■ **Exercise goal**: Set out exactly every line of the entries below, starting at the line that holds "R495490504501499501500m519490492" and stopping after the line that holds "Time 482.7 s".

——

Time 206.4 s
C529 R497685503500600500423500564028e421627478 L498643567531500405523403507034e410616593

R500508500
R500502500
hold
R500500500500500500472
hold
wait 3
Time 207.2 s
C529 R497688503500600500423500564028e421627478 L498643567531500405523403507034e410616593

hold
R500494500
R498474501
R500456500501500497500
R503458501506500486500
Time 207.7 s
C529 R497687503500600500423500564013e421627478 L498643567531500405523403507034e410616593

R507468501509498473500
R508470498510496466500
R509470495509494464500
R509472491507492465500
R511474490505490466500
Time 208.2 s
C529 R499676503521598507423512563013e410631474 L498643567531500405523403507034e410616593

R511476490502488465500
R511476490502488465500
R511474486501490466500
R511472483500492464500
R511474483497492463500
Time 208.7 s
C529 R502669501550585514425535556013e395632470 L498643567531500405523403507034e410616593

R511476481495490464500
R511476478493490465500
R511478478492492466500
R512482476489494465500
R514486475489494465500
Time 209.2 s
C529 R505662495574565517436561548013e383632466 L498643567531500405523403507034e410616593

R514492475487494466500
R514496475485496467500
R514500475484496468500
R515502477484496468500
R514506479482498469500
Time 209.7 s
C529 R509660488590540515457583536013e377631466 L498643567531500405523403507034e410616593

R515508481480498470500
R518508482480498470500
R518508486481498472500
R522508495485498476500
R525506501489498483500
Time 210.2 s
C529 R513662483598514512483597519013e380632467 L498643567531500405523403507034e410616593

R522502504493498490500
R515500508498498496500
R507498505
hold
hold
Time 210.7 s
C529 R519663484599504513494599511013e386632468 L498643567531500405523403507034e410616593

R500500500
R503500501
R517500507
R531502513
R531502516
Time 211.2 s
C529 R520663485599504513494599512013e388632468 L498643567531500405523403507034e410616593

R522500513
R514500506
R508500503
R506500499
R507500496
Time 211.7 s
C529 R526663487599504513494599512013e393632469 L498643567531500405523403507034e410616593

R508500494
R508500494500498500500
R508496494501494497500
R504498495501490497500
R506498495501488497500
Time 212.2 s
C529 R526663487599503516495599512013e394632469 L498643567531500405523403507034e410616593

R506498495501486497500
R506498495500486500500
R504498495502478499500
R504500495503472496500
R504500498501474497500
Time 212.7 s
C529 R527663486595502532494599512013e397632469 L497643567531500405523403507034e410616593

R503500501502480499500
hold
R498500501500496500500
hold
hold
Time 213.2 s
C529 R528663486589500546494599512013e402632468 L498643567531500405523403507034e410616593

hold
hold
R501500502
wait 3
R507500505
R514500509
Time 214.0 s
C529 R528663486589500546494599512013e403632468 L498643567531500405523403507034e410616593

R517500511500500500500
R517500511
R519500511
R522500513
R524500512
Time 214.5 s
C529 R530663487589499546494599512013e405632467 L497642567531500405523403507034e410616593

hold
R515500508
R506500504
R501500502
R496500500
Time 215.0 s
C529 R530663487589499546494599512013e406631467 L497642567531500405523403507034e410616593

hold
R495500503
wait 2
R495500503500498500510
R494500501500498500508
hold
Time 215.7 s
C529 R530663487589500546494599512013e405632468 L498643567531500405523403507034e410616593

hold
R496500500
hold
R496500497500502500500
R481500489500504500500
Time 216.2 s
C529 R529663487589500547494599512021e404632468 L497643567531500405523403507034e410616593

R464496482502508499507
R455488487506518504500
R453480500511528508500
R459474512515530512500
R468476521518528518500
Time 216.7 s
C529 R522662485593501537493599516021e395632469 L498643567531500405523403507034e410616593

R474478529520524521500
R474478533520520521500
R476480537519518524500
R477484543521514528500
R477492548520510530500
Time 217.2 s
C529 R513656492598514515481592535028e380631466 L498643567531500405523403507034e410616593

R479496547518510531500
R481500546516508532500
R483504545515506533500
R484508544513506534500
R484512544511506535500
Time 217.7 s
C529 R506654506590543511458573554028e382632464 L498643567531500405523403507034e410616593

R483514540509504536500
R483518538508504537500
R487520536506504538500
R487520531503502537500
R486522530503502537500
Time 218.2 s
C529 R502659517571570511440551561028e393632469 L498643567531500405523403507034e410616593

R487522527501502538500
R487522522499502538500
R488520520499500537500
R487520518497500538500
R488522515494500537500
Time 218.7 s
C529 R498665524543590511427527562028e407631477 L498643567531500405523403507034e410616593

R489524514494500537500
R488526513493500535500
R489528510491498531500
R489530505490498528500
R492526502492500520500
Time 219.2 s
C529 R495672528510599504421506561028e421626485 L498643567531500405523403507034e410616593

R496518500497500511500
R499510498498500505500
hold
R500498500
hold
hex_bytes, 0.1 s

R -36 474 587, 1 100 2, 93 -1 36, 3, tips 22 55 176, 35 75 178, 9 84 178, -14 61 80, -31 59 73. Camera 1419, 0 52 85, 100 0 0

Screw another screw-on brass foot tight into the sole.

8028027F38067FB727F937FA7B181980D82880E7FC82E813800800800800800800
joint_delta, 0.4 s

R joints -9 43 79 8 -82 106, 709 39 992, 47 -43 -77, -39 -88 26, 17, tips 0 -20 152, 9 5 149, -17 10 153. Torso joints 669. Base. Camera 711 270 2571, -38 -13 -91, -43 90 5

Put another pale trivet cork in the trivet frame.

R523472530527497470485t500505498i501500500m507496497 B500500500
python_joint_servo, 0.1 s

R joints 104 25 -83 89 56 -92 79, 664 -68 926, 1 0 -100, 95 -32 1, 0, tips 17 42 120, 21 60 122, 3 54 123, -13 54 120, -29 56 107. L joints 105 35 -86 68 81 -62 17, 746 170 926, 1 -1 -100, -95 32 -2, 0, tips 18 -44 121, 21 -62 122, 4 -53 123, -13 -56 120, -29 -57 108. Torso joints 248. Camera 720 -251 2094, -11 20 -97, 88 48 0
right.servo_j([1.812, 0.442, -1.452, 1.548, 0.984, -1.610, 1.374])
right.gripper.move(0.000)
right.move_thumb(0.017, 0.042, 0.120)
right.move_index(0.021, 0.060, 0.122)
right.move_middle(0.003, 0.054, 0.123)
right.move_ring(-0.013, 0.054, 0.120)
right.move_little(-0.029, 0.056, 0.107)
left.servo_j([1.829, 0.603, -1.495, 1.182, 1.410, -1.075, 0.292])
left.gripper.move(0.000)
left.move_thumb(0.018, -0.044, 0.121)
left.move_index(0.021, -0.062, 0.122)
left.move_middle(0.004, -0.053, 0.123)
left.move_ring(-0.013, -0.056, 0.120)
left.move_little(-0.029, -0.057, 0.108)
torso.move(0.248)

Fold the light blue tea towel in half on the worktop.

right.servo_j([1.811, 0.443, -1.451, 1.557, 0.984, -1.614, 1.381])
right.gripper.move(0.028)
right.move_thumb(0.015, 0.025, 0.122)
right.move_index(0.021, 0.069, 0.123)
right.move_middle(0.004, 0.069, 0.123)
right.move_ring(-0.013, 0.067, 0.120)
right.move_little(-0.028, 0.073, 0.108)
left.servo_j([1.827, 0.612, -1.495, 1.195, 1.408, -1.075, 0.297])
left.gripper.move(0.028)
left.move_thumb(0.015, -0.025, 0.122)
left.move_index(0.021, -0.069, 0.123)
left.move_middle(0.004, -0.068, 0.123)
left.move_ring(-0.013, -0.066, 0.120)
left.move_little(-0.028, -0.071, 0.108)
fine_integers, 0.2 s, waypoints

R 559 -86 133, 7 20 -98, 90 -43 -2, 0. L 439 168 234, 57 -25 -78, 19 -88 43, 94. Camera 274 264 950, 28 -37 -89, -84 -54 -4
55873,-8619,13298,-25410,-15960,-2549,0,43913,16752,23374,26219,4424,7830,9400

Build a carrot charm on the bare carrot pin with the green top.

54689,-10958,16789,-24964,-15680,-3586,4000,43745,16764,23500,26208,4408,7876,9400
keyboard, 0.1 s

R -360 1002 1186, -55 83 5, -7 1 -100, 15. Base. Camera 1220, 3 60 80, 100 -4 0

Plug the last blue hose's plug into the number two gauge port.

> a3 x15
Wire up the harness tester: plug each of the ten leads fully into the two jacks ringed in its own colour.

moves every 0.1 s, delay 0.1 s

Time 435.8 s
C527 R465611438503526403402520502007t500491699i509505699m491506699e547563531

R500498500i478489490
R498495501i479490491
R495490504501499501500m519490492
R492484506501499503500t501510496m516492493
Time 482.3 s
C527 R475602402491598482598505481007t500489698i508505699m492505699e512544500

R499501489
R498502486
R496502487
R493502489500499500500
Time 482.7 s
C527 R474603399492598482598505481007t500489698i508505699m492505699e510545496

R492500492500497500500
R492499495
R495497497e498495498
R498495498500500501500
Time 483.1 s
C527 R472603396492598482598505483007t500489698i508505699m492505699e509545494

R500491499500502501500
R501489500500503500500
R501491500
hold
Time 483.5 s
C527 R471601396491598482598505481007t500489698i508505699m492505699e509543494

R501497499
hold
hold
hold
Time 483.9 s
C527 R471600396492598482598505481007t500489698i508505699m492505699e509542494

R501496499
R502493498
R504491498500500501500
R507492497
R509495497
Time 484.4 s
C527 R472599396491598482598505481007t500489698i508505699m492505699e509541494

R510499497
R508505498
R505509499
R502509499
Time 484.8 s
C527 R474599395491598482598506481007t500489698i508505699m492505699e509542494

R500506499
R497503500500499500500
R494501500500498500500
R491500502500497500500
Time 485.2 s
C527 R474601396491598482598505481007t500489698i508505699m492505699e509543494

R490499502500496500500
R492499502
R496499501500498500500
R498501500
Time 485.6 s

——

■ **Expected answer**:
R495490504501499501500m519490492
R492484506501499503500t501510496m516492493
Time 482.3 s
C527 R475602402491598482598505481007t500489698i508505699m492505699e512544500

R499501489
R498502486
R496502487
R493502489500499500500
Time 482.7 s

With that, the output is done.